A combined repeated dose toxicity and reproduction/developmental toxicity screening study (according to OECD Guideline 422 and in compliance with GLP) was performed (supporting study, 2014). 10 rats/sex/dose were administered 0, 100, 300 and 1000 mg/kg bw/day Tetradecyl oleate once daily for 28-29 days (males) and up to 54 days (females) via gavage. The application started two weeks before mating on test day one and ended on the day of or one day before sacrifice. Day of sacrifice was on test day 29 or 30 for the male rats and on lactation day 3 or shortly thereafter for the female rats. There was no mortality during the study period. No toxicologically relevant clinical signs were observed. The body weight, body weight gain and food consumption was comparable between the control and treatment groups. There were no toxicologically relevant effects on organ weights. The statistically significant differences in haematological parameters between control and treated animals (erythrocytes, mean corpuscular haemoglobin and leucocytes in males, haemoglobin, haematocrit and platelets in females) were of low magnitude and/or not dose-related, and therefore considered incidental. Statistically significant fluctuations of some biochemical parameters, compared with the control groups, were recorded in both sexes. An increase in glucose levels in males administered 100 and 1000 mg/kg bw/day (48% for both doses), and an increase in urea in males receiving 100 mg/kg bw/day (19%) was observed. In females in the 300 mg/kg bw/day group, an increase in aspartate aminotransferase level (35%) was noted, while for females administered 1000 mg/kg bw/day, a decrease in bilirubin levels (81%) and an increase in potassium levels (10%) was observed. Due to the lack of dose- and/or sex-consistency, and due to the absence of other relevant findings, these changes are not considered to be toxicologically relevant. There was no significant difference between control and treatment groups during the observational and neurological screenings. The macroscopic inspection at autopsy and subsequent histopathological examination did not reveal any treatment-related changes. The NOAEL for systemic toxicity was considered to be 1000 mg/kg bw/day.

 

Overall conclusion for repeated dose toxicity

The data for the read-across analogue substance showed that no effects were observed up to and including the recommended limit values. Therefore, as the available data did not identify any hazard for repeated dose toxicity, Octyl laurate (CAS 5303-24-2) is not considered to be hazardous following repeated exposure.

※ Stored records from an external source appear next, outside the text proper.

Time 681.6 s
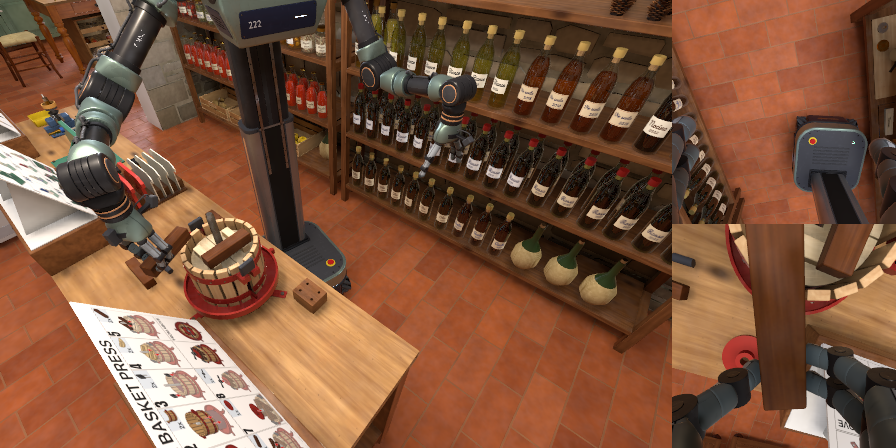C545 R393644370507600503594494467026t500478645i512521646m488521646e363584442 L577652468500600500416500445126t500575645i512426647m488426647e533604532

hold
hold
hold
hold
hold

Justification for classification or non-classification

According to Article 13 of Regulation (EC) No. 1907/2006 "General Requirements for Generation of Information on Intrinsic Properties of substances", information on intrinsic properties of substances may be generated by means other than tests e.g. from information from structurally related substances (grouping or read-across), provided that conditions set out in Annex XI are met. Annex XI, "General rules for adaptation of this standard testing regime set out in Annexes VII to X” states that “substances whose physicochemical, toxicological and ecotoxicological properties are likely to be similar or follow a regular pattern as a result of structural similarity may be considered as a group, or ‘category’ of substances. This avoids the need to test every substance for every endpoint". Since the analogue concept is applied to Octyl laurate (CAS 5303-24-2), data will be generated from data for reference source substance(s) to avoid unnecessary animal testing. Additionally, once the analogue read-across concept is applied, substances will be classified and labelled on this basis.

Therefore, based on the analogue read-across approach, the available data on repeated dose toxicity do not meet the classification criteria according to Regulation (EC) 1272/2008 and are therefore conclusive but not sufficient for classification.